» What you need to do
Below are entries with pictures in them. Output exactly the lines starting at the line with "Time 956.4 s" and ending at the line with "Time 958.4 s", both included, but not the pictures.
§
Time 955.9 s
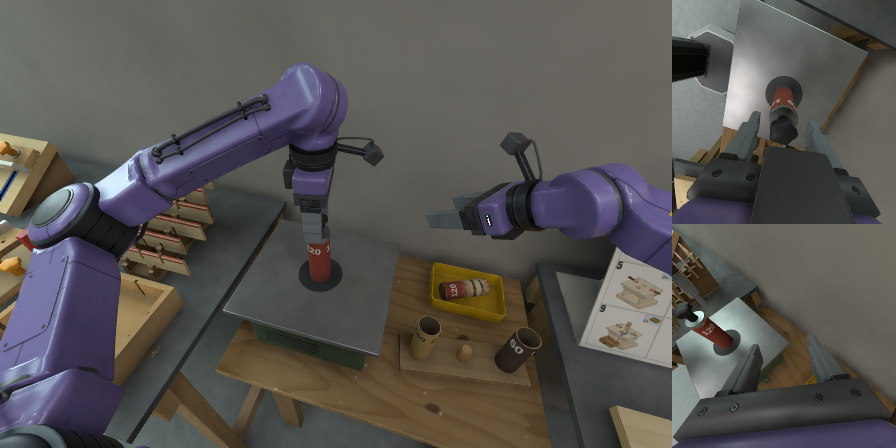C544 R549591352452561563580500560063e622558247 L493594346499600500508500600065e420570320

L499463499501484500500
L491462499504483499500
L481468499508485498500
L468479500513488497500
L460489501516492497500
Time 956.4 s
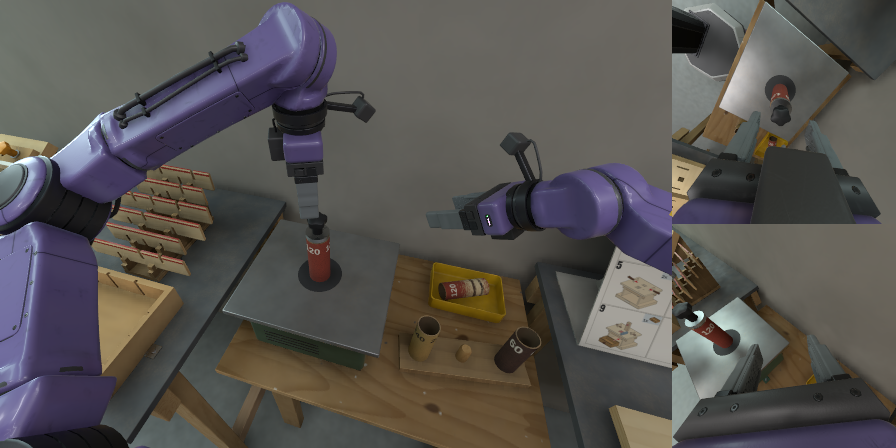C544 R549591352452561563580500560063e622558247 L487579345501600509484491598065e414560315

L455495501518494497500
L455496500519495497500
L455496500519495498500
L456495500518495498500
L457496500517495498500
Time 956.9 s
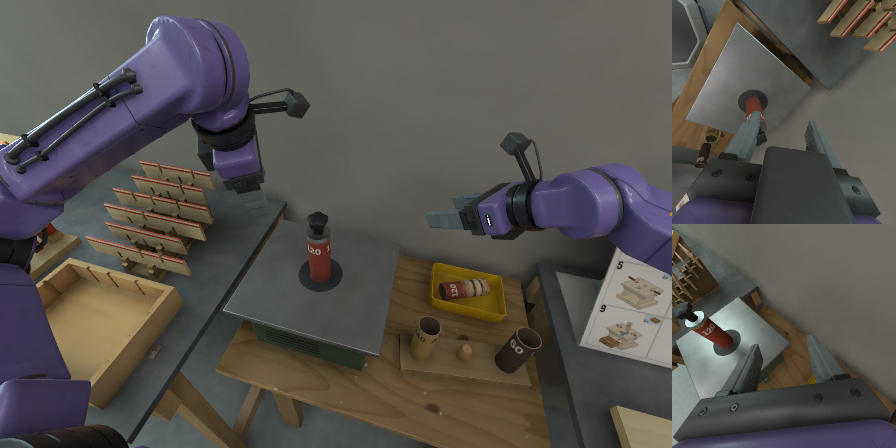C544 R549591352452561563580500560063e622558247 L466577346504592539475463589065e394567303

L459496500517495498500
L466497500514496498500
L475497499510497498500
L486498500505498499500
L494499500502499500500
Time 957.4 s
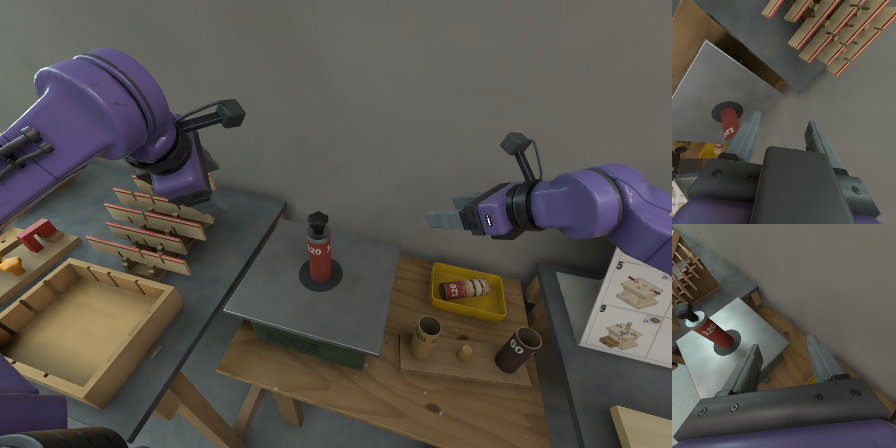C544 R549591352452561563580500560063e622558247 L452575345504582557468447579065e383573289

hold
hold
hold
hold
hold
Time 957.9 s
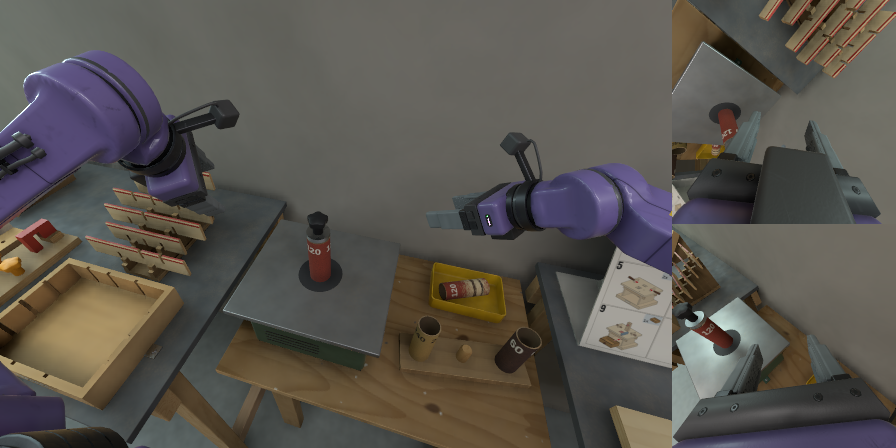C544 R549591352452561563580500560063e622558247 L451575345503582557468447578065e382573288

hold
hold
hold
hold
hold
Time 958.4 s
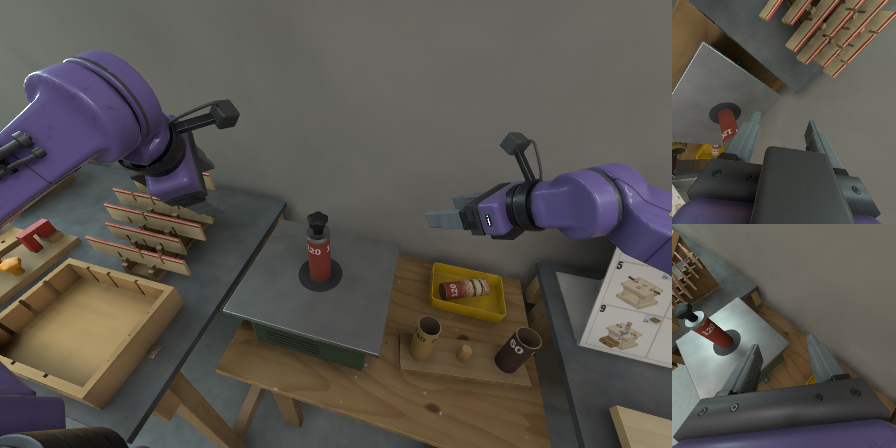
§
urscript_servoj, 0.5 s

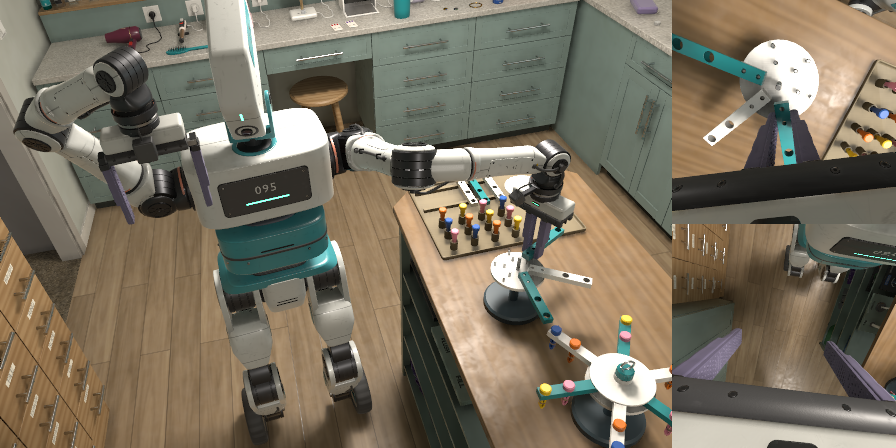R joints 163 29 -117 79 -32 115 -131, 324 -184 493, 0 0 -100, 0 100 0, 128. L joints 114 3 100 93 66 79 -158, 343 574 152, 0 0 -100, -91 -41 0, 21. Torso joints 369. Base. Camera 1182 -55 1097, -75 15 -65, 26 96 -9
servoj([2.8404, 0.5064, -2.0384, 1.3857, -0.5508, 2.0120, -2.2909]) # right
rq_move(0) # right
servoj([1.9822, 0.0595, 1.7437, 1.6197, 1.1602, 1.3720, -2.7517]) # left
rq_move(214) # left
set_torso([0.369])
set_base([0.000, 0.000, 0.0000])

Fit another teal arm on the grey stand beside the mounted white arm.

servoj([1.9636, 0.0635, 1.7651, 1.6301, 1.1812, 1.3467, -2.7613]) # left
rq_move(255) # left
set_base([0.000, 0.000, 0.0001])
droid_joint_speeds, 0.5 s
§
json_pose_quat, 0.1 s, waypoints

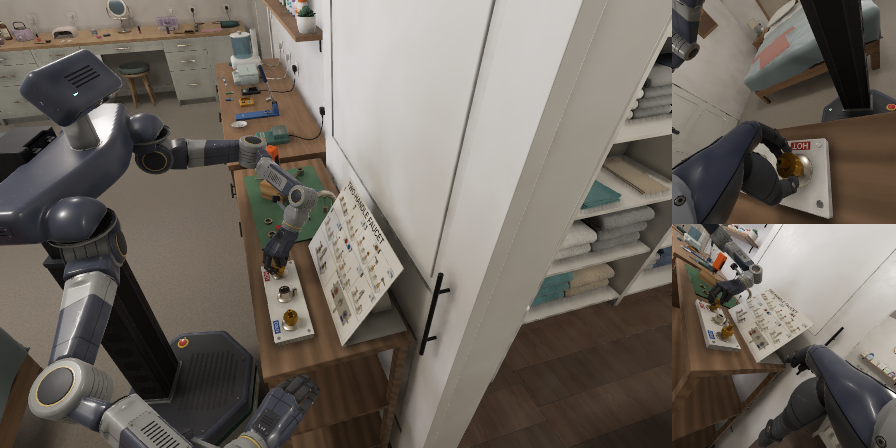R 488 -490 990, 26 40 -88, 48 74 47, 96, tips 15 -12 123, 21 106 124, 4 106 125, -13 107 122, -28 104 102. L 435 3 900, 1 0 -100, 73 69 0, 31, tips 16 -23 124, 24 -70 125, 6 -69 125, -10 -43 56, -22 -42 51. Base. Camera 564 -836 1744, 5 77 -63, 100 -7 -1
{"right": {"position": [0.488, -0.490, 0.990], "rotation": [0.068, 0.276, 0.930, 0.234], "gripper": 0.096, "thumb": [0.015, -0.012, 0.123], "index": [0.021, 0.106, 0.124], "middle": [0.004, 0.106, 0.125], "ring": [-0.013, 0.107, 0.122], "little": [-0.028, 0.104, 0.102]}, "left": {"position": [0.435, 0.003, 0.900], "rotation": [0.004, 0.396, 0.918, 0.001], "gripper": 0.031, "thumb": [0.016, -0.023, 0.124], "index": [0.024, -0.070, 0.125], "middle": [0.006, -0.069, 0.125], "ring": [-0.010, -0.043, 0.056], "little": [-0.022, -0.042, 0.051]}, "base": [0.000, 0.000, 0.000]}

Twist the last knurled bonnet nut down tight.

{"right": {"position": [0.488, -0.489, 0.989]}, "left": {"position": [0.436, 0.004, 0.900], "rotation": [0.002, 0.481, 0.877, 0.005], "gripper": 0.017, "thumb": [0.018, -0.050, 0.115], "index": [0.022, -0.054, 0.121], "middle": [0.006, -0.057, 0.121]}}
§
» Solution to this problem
Time 956.4 s
C544 R549591352452561563580500560063e622558247 L487579345501600509484491598065e414560315

L455495501518494497500
L455496500519495497500
L455496500519495498500
L456495500518495498500
L457496500517495498500
Time 956.9 s
C544 R549591352452561563580500560063e622558247 L466577346504592539475463589065e394567303

L459496500517495498500
L466497500514496498500
L475497499510497498500
L486498500505498499500
L494499500502499500500
Time 957.4 s
C544 R549591352452561563580500560063e622558247 L452575345504582557468447579065e383573289

hold
hold
hold
hold
hold
Time 957.9 s
C544 R549591352452561563580500560063e622558247 L451575345503582557468447578065e382573288

hold
hold
hold
hold
hold
Time 958.4 s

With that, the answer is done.